Dass für den Nachfolgebau der Esso-Häuser ein Kompromiss gefunden wurde, der für den immer noch armen Stadtteil und seine vielfältige Alternativkultur annehmbar war, lag an der Arbeit der Planbude. „Die Planbude ist in erster Linie als Prozess zu verstehen, um frühzeitig das Alltagswissen von An­woh­ne­r:in­nen und Be­su­che­r:in­nen auf St. Pauli in die Gestaltung der neuen Bebauung einfließen lassen zu können“, sagt Zander.

Die Eigentümerin sollte nicht einfach ihren Plan eines renditeträchtigen Neubaus mit vielen hochpreisigen Eigentumswohnungen und gehobenen Gewerbeflächen samt schickem Hotel verwirklichen. „In der Planbude sind Stadt­pla­ne­r:in­nen, Architekt:innen, So­zial­ar­bei­te­r:innen, Künst­le­r:in­nen und Kul­tur­wis­sen­schaft­le­r:in­nen zusammengekommen“, sagt die Architektin Zander. Sie übersetzten die Wünsche und Forderungen der St. Pau­lia­ne­r:in­nen in ein Baukonzept, auf das die Eigen­tümerin Rücksicht nehmen musste.

Dass ein privates Immobilienunternehmen nicht umhinkam, diese Belange zu berücksichtigen, schien die Bayerische Hausbau selbst lange Zeit nicht glauben zu können. Und sie hätte wohl auch keine Rücksicht bei einem Neubau nehmen müssen, wäre es 2013 nicht zu einem Vorfall mit weitreichenden Folgen gekommen: Es waren nur noch wenige Tage bis Weihnachten, als einige Mie­te­r:in­nen in den Wohnungen der Esso-Häuser Erschütterungen wahrnahmen. Im Keller, im Musikclub Molotow, hatte gerade noch die Band Madsen ein Konzert gespielt, ehe der gesamte Gebäudekomplex von der Polizei wegen akuter Einsturzgefahr geräumt wurde. Ein Großteil der 91 gemeldeten Bewohner verbrachte die Feiertage im Hotel, das Molotow, die namensgebende und bundesweit bekannte Esso-Tankstelle und weitere Kleingeschäfte mussten schließen.

Abriss war angekündigt

Die Empörung bei den Betroffenen wie bei Gen­tri­fi­zie­rungs­geg­ne­r:in­nen war groß, zumal diese auf die Bayerische Hausbau sowieso schlecht zu sprechen waren. Als die Hausbau vier Jahre zuvor die Immobilie für geschätzte 19 Millionen Euro kaufte, hatte sie unmissverständlich klargemacht, sich zügig an den Abriss der Gebäude machen zu wollen. Reparaturen oder gar Sanierungen wurden nicht mehr vorgenommen, zwischenzeitlich waren bereits einige Balkone wegen Einsturzgefahr abgesperrt und weithin sichtbar mit Stützbalken notdürftig gesichert worden. Die Wohnungen des anspruchslosen 60er-Jahre-Baus waren zwar in keinem guten Zustand, aber immerhin noch günstig.

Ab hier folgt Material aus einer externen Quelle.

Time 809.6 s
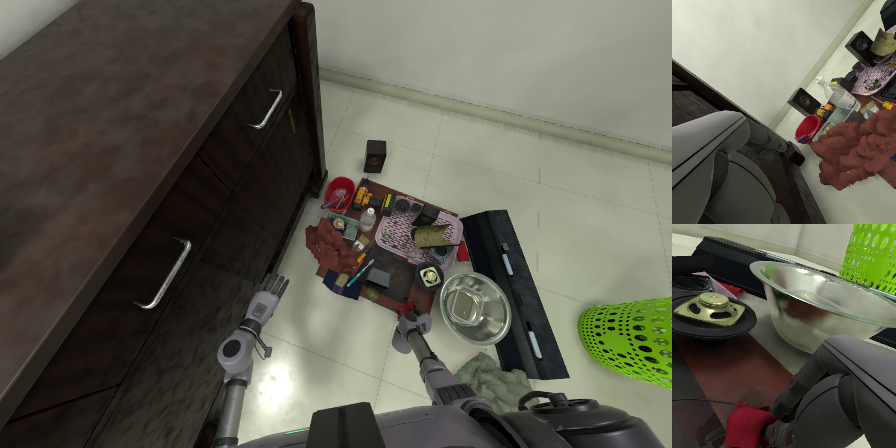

Die Esso-Häuser wurden zum Symbol des Ausverkaufs der Stadt an Immobilieninvestoren. Weil zur selben Zeit die Räumung des besetzten Kulturzentrums Rote Flora befürchtet wurde und die Lampedusa-Gruppe – Geflüchtete, die nach dem Libyen-Krieg über Italien nach Hamburg kamen – um ein Bleiberecht kämpfte, kam es sechs Tage nach der Räumung der Esso-Häuser zu einer Großdemonstration: Rote Flora, Geflüchtete, Esso-Häuser – alle sollten bleiben, meinten die rund 7.500 Demonstrant:innen.

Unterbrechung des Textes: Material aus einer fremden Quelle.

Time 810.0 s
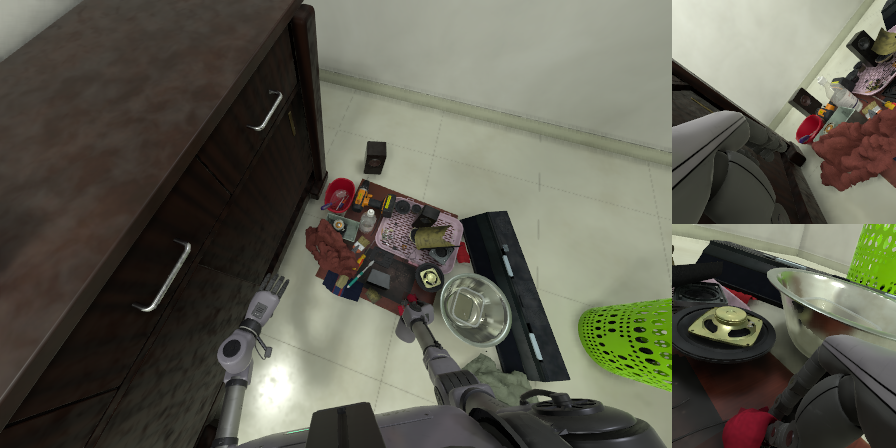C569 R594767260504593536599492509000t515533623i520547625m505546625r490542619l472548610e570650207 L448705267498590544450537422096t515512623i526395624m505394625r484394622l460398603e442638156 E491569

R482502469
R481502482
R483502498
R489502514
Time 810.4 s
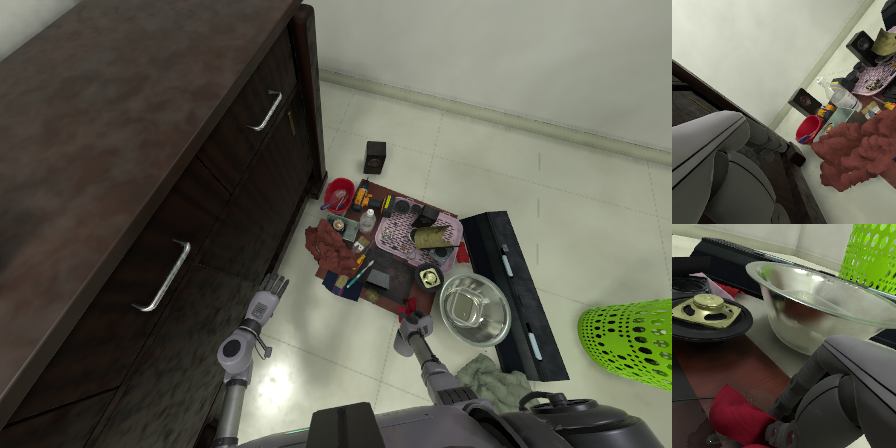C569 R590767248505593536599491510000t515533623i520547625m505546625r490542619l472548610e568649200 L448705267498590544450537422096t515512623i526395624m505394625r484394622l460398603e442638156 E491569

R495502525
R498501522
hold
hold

Kaum war die Demonstration gestartet, knallte es zwischen Autonomen und der Polizei. Auch in den darauffolgenden Tagen kam es immer wieder zu einzelnen Ausschreitungen und Demonstrationen vor den Esso-Häuser-Ruinen. Politik und Polizei reagierten harsch und erklärten mehrere Stadtteile zu sogenannten Gefahrengebieten, in denen Bürgerrechte ausgesetzt wurden.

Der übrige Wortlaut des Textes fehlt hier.